Mozaic secures $20 million in funding to develop payment-splitting solution for creators

Creators commonly collaborate with various partners on different projects, making splitting payments a major challenge. Mozaic (formerly Jammber) aims to address this issue through its range of solutions, including APIs and Chrome extensions.

The company has successfully raised a $20 million Series A round of funding from Volition Capital. To date, Mozaic has acquired over $27 million in funding from investors such as Rise of the Rest, Maverick Nashville, and music industry executive Joe Galante. The startup was established in 2015 by CEO Marcus Cobb and SVP of Growth Rachel Knepp with a focus on developing tools for various aspects of the music business, from managing credits to ticketing.

Cobb stated to TechCrunch that initially, the company concentrated on the B2B aspects of music but pivoted towards creating a collaborative payments product in 2020 due to the pandemic, leveraging its experience in music project management.

Mozaic’s core product is its API, seamlessly integrating into platforms like Spotify, YouTube, Twitch, and custom solutions. Made By Us Music and Creative Space & Events, associated with artists like 50 Cent, P Diddy, The Clipse, and Rihanna, utilize Mozaic’s solution to automate client payments.

Operational Process

Cobb explained that typically a song involves three to five collaborators, with only the creator receiving immediate payment. Mozaic utilizes JSON-based smart contracts (non-blockchain) to automatically distribute payments to collaborators based on project rules.

Artists receive payments and project reports directly on the platform, and if unregistered, they can sign up with basic information to commence receiving payments automatically. Mozaic charges a fee of 1.99% +  $1 per transaction (capped at $25) for its services.

According to a music industry insider, record labels and distributors have laborious, manual systems in place, lacking transparency and requiring frequent follow-ups. Platforms like Mozaic can offer a more efficient solution, but to achieve broader adoption, the startup’s API needs compatibility with labels’ legacy systems.

Future Plans and Challenges

While modern distributors are implementing automatic royalty split algorithms, Mozaic believes its cross-border capabilities will contribute to its wider adoption.

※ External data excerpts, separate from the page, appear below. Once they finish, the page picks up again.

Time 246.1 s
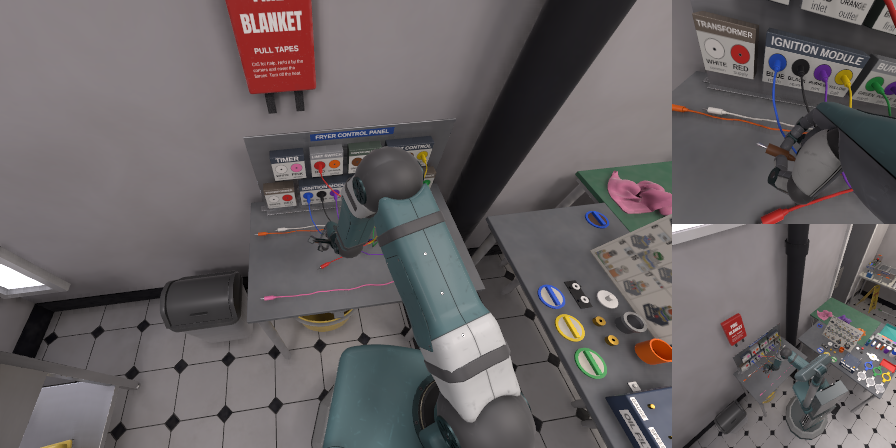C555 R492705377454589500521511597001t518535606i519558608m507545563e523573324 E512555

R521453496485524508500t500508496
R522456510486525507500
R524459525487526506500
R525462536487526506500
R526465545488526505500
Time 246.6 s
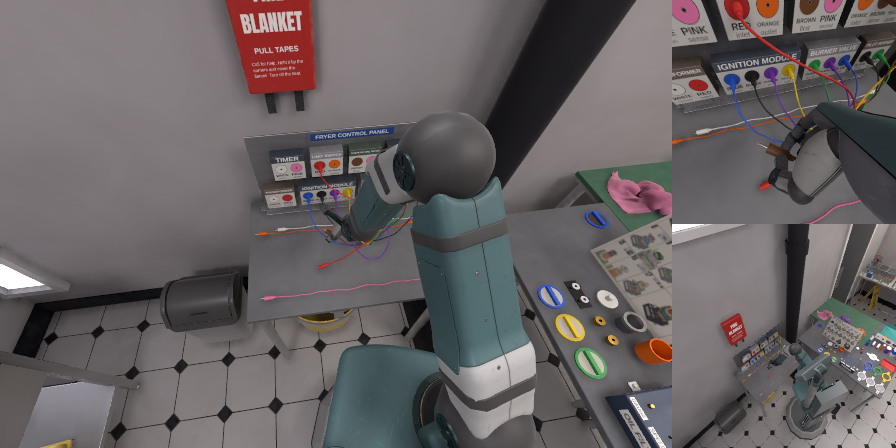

Cobb emphasized the need for labels and creator houses to adopt modern payment solutions to remain competitive and retain artists. Mozaic anticipates its solution to be beneficial not only in the music industry but also for creators like YouTubers, Twitch streamers, and newsletter writers. The company plans to introduce a Chrome extension and a mobile app in an invite-only mode in January, with intentions to make it available to all creators later in Q1 2024.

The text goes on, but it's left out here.